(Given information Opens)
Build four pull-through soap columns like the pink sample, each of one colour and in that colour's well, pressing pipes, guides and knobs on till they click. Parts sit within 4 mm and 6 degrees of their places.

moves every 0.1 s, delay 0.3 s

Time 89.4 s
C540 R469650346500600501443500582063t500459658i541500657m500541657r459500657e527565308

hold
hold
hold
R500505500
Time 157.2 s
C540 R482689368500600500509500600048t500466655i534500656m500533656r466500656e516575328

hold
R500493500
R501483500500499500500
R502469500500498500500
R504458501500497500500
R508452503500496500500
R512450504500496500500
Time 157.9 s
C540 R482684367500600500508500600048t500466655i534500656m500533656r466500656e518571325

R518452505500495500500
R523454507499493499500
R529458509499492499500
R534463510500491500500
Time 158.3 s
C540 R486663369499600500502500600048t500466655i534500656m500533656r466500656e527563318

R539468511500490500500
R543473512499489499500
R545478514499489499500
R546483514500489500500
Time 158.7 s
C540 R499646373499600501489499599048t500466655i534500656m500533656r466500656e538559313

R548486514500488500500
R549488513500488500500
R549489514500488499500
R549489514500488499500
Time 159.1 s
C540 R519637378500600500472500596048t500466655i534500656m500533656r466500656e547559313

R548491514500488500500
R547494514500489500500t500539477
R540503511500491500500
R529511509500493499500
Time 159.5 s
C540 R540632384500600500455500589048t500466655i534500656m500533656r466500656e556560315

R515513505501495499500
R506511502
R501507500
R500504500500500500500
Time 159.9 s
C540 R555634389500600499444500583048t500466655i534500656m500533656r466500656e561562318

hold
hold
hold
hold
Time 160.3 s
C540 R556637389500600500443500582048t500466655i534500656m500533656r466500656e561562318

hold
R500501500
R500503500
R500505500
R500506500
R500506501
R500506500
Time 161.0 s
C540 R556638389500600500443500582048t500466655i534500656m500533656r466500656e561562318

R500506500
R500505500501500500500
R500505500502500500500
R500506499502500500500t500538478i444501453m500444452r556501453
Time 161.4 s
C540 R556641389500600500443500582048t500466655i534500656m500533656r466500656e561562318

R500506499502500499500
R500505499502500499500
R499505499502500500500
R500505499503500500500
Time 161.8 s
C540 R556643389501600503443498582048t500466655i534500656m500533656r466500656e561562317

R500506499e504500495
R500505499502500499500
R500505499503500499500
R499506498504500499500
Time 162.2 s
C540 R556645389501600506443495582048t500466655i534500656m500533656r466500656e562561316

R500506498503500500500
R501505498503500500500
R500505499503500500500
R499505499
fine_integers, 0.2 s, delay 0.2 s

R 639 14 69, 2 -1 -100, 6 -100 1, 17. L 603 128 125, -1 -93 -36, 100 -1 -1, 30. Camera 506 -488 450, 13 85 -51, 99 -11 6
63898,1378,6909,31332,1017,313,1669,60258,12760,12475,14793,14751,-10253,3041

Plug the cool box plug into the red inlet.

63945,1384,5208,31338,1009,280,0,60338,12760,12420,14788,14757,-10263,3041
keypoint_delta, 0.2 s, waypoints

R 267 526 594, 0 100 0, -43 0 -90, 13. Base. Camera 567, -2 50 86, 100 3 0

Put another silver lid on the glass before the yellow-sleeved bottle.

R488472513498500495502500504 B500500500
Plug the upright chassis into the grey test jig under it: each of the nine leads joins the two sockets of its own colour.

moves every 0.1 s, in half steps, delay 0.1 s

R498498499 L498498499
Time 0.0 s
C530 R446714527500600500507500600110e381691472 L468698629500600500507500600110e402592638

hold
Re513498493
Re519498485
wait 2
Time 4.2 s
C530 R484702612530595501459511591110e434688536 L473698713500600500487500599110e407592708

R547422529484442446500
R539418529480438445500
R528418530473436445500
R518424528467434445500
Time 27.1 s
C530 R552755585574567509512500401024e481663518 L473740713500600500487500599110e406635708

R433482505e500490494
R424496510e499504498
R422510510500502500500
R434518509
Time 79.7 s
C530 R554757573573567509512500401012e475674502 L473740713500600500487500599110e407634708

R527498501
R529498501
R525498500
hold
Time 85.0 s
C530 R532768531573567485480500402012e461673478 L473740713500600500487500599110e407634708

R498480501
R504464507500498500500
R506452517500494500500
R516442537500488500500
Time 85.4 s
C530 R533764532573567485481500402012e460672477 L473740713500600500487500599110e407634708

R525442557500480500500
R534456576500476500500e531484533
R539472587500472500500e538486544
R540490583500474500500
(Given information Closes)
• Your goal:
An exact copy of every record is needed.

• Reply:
Build four pull-through soap columns like the pink sample, each of one colour and in that colour's well, pressing pipes, guides and knobs on till they click. Parts sit within 4 mm and 6 degrees of their places.

moves every 0.1 s, delay 0.3 s

Time 89.4 s
C540 R469650346500600501443500582063t500459658i541500657m500541657r459500657e527565308

hold
hold
hold
R500505500
Time 157.2 s
C540 R482689368500600500509500600048t500466655i534500656m500533656r466500656e516575328

hold
R500493500
R501483500500499500500
R502469500500498500500
R504458501500497500500
R508452503500496500500
R512450504500496500500
Time 157.9 s
C540 R482684367500600500508500600048t500466655i534500656m500533656r466500656e518571325

R518452505500495500500
R523454507499493499500
R529458509499492499500
R534463510500491500500
Time 158.3 s
C540 R486663369499600500502500600048t500466655i534500656m500533656r466500656e527563318

R539468511500490500500
R543473512499489499500
R545478514499489499500
R546483514500489500500
Time 158.7 s
C540 R499646373499600501489499599048t500466655i534500656m500533656r466500656e538559313

R548486514500488500500
R549488513500488500500
R549489514500488499500
R549489514500488499500
Time 159.1 s
C540 R519637378500600500472500596048t500466655i534500656m500533656r466500656e547559313

R548491514500488500500
R547494514500489500500t500539477
R540503511500491500500
R529511509500493499500
Time 159.5 s
C540 R540632384500600500455500589048t500466655i534500656m500533656r466500656e556560315

R515513505501495499500
R506511502
R501507500
R500504500500500500500
Time 159.9 s
C540 R555634389500600499444500583048t500466655i534500656m500533656r466500656e561562318

hold
hold
hold
hold
Time 160.3 s
C540 R556637389500600500443500582048t500466655i534500656m500533656r466500656e561562318

hold
R500501500
R500503500
R500505500
R500506500
R500506501
R500506500
Time 161.0 s
C540 R556638389500600500443500582048t500466655i534500656m500533656r466500656e561562318

R500506500
R500505500501500500500
R500505500502500500500
R500506499502500500500t500538478i444501453m500444452r556501453
Time 161.4 s
C540 R556641389500600500443500582048t500466655i534500656m500533656r466500656e561562318

R500506499502500499500
R500505499502500499500
R499505499502500500500
R500505499503500500500
Time 161.8 s
C540 R556643389501600503443498582048t500466655i534500656m500533656r466500656e561562317

R500506499e504500495
R500505499502500499500
R500505499503500499500
R499506498504500499500
Time 162.2 s
C540 R556645389501600506443495582048t500466655i534500656m500533656r466500656e562561316

R500506498503500500500
R501505498503500500500
R500505499503500500500
R499505499
fine_integers, 0.2 s, delay 0.2 s

R 639 14 69, 2 -1 -100, 6 -100 1, 17. L 603 128 125, -1 -93 -36, 100 -1 -1, 30. Camera 506 -488 450, 13 85 -51, 99 -11 6
63898,1378,6909,31332,1017,313,1669,60258,12760,12475,14793,14751,-10253,3041

Plug the cool box plug into the red inlet.

63945,1384,5208,31338,1009,280,0,60338,12760,12420,14788,14757,-10263,3041
keypoint_delta, 0.2 s, waypoints

R 267 526 594, 0 100 0, -43 0 -90, 13. Base. Camera 567, -2 50 86, 100 3 0

Put another silver lid on the glass before the yellow-sleeved bottle.

R488472513498500495502500504 B500500500
Plug the upright chassis into the grey test jig under it: each of the nine leads joins the two sockets of its own colour.

moves every 0.1 s, in half steps, delay 0.1 s

R498498499 L498498499
Time 0.0 s
C530 R446714527500600500507500600110e381691472 L468698629500600500507500600110e402592638

hold
Re513498493
Re519498485
wait 2
Time 4.2 s
C530 R484702612530595501459511591110e434688536 L473698713500600500487500599110e407592708

R547422529484442446500
R539418529480438445500
R528418530473436445500
R518424528467434445500
Time 27.1 s
C530 R552755585574567509512500401024e481663518 L473740713500600500487500599110e406635708

R433482505e500490494
R424496510e499504498
R422510510500502500500
R434518509
Time 79.7 s
C530 R554757573573567509512500401012e475674502 L473740713500600500487500599110e407634708

R527498501
R529498501
R525498500
hold
Time 85.0 s
C530 R532768531573567485480500402012e461673478 L473740713500600500487500599110e407634708

R498480501
R504464507500498500500
R506452517500494500500
R516442537500488500500
Time 85.4 s
C530 R533764532573567485481500402012e460672477 L473740713500600500487500599110e407634708

R525442557500480500500
R534456576500476500500e531484533
R539472587500472500500e538486544
R540490583500474500500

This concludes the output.